May 15, 2006 – Page 1296
Forty years ago, the epitaph was being written for radio: Rest in Peace. Radio was in the difficult position that newspapers find themselves in today — losing an audience to new media technologies, cutting back on news stories and struggling to keep advertisers.
Rock ‘n’ roll and talk news saved the aural medium from extinction in the 20th century. And now, today, could the media model born in 1920 be poised for yet another rebound?
In a sign that it is, radio is attracting more and more newspaper and broadcast journalists to its reporting ranks. National Public Radio is one of the few news organizations actually beefing up its international and Washington coverage. And newspapers are now turning to forms of audio — radio, podcasts and satellite broadcasts — in the search for a new audience.
According to Arbitron figures, radio still attracts nearly 94 percent of Americans for an average of 19 hours per week. It’s also adding Spanish-language talk and music stations; there are 678 Hispanic stations nationwide today. And radio is embracing new technologies — such as podcasting, satellite and soon- to-come high-definition, over-the-air signals — to offer innovative programming.
Contrast that with last week’s sorry news about American newspapers. Daily circulation slid 2.5 percent — 3.1 percent on Sundays — in the six months ending in March, according to the Newspaper Association of America. The 45 million papers sold nationwide on a typical weekday reflect the long-term decline from a peak of 63 million in 1984. Newspapers have cut at least 2,000 newsroom jobs in the past year and shed some alternative language editions. Wall Street investors even forced the sale of the Knight Ridder chain.
You get the picture.
But as the latest media technology — the Internet — sucks away readers, some papers are trying to learn from the old-line technology of radio. In March, The Washington Post joined a growing number of newspapers getting into local radio, launching a joint venture, WTWP, with Bonneville International Corp. at 107.7 FM and 1500 AM. The station provides weather, traffic and lengthy discussions of the news that mostly feature Post reporters.
In part, this is evidence that many in the mainstream media are hedging their bets. Electronic media in one form or another is likely to dominate in the near and far-flung future as technology gives us the option of hearing what we want, when we want it. News organizations are starting to develop content for delivery through cell phones, iPods and other devices. “The technologies used to develop that content are very similar to radio,” said E.W. “Bill” Brody, journalism professor at the University of Memphis.

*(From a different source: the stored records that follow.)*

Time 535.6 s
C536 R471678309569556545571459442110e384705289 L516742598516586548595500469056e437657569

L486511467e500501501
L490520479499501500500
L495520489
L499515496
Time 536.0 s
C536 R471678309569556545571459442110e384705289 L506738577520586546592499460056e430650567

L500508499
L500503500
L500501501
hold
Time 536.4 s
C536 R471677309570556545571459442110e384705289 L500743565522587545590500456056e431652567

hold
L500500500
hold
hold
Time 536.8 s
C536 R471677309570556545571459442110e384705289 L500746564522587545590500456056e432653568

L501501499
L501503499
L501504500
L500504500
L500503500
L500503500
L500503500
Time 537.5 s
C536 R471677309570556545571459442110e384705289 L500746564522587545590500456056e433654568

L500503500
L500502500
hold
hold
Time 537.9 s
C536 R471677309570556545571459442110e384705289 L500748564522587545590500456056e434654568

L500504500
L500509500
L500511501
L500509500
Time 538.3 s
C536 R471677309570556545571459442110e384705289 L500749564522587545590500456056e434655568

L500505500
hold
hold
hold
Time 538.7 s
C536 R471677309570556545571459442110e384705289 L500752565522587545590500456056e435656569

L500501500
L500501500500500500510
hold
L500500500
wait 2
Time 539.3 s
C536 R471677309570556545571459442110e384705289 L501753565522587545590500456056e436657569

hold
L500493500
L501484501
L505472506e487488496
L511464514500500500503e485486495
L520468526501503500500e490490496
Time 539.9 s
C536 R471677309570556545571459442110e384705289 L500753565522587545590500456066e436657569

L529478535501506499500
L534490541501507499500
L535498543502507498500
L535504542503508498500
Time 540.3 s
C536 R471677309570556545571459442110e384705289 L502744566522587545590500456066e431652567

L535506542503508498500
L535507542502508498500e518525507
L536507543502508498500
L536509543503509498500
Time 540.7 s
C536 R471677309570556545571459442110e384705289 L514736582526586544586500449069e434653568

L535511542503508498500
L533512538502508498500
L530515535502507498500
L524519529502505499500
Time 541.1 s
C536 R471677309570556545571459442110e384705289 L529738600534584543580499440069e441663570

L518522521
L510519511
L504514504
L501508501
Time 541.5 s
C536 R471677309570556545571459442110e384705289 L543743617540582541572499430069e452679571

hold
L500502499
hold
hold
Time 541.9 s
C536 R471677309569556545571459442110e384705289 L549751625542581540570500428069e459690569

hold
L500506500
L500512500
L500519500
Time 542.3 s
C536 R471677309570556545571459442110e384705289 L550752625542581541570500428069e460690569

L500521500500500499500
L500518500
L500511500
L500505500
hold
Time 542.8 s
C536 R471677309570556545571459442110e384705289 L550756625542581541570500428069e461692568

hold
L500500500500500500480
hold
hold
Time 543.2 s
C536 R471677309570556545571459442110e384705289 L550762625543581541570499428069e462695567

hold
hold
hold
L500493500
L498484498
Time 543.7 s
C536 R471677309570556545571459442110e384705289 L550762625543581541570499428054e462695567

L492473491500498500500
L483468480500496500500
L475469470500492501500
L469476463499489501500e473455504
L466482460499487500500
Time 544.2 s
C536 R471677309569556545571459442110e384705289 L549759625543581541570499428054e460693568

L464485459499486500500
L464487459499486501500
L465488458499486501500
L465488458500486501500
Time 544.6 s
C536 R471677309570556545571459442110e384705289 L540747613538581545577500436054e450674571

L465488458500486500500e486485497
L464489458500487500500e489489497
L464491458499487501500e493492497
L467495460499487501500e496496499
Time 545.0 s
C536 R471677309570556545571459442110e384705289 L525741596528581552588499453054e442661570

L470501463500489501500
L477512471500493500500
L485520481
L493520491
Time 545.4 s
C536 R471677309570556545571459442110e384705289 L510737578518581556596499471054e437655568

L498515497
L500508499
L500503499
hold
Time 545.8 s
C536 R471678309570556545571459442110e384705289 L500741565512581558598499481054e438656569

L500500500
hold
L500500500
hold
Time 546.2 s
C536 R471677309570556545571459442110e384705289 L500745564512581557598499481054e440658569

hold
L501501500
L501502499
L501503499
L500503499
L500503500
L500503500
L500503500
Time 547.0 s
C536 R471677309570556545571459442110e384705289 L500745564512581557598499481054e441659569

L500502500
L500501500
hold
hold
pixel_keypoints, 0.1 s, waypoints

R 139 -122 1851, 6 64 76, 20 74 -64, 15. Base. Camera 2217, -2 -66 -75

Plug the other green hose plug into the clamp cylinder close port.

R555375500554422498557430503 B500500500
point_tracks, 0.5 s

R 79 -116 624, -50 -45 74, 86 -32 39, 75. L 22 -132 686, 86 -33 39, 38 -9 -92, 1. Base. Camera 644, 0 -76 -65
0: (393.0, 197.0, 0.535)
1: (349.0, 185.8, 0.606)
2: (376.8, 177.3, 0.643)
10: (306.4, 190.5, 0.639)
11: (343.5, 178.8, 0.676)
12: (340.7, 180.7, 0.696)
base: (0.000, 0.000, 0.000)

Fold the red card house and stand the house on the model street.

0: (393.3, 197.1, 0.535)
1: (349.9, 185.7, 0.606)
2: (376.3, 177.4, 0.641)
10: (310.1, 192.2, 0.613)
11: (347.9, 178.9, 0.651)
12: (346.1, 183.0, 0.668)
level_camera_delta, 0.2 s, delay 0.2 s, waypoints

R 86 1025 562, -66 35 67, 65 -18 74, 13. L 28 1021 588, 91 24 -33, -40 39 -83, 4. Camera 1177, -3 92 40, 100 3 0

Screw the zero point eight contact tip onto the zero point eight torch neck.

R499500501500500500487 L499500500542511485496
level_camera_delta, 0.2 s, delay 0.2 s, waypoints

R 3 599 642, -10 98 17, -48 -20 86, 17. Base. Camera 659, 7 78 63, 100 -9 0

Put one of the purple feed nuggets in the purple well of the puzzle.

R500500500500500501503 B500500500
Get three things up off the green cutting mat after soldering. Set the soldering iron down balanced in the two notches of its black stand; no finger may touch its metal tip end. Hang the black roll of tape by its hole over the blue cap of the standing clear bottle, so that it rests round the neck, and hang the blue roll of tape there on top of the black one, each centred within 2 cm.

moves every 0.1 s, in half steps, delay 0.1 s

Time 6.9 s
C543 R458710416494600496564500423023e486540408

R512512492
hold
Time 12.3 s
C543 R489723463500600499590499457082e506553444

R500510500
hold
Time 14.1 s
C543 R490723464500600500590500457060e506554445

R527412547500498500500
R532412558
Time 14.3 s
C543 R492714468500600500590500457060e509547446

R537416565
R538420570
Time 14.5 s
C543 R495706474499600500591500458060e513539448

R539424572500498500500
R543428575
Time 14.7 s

Another reason that newspapers including The Baltimore Sun and The New York Times have entered radio markets is pure economics. They can package branded news reports for different audiences at little additional cost. At the Post, some reporters arenrsquo;t too happy about that. The Washington-Baltimore Newspaper Guild filed an unfair labor practices complaint against the paper last month for allegedly failing to negotiate in good faith on possible compensation for WTWP appearances. Rick Weiss, the Post’s guild chairman, said reporters are being asked to do “work that is significantly different than the kind of things we were hired to do.”
Radio also offers a journalistic lesson: Beefing up coverage can boost your audience. In the past few years, NPR backed by a $200 million grant from the McDonald’s heiress Joan Kroc, has doubled its national staff and increased its roster of foreign bureaus to 17 from 10, according to Ken Stern, NPR’s executive vice president. Former Baltimore Sun editor Bill Marimow, the vice president of news, has hired reporters from the Sun and The Los Angeles Times to cover beats from criminal justice to the Pentagon. Earlier this year, NPR hired a string of high-profile talent from ABC News, including correspondent Robert Krulwich and former “Nightline” anchor Ted Koppel, who has agreed to provide weekly analysis. The Wall Street Journal called ABC a “farm team” for NPR.
NPR’s audience has doubled since 1999, to 26 million weekly. It also is one of the most successful podcasters, netting 6 million downloads last month and more than 20 million since its podcasts started in August. “This is an expanding universe, not a contracting one,” said Michel Martin, a 14-year veteran of ABC who was brought to NPR to host a drive-time show.
Radio listeners are, in some ways, a captive audience. The largest share tunes in during the drive to work and back. The new options posed by satellite and high-definition radio will work well for commuters unhappy with another recent trend in commercial radio — consolidation and standardization of formats by such companies as Clear Channel. “Radio,” said Matthew Felling, of the Center for Media and Public Affairs, “is a populist medium.”
And surprisingly, 40 years after television threatened to silence it, radio is tuning in for a 21st-century renaissance.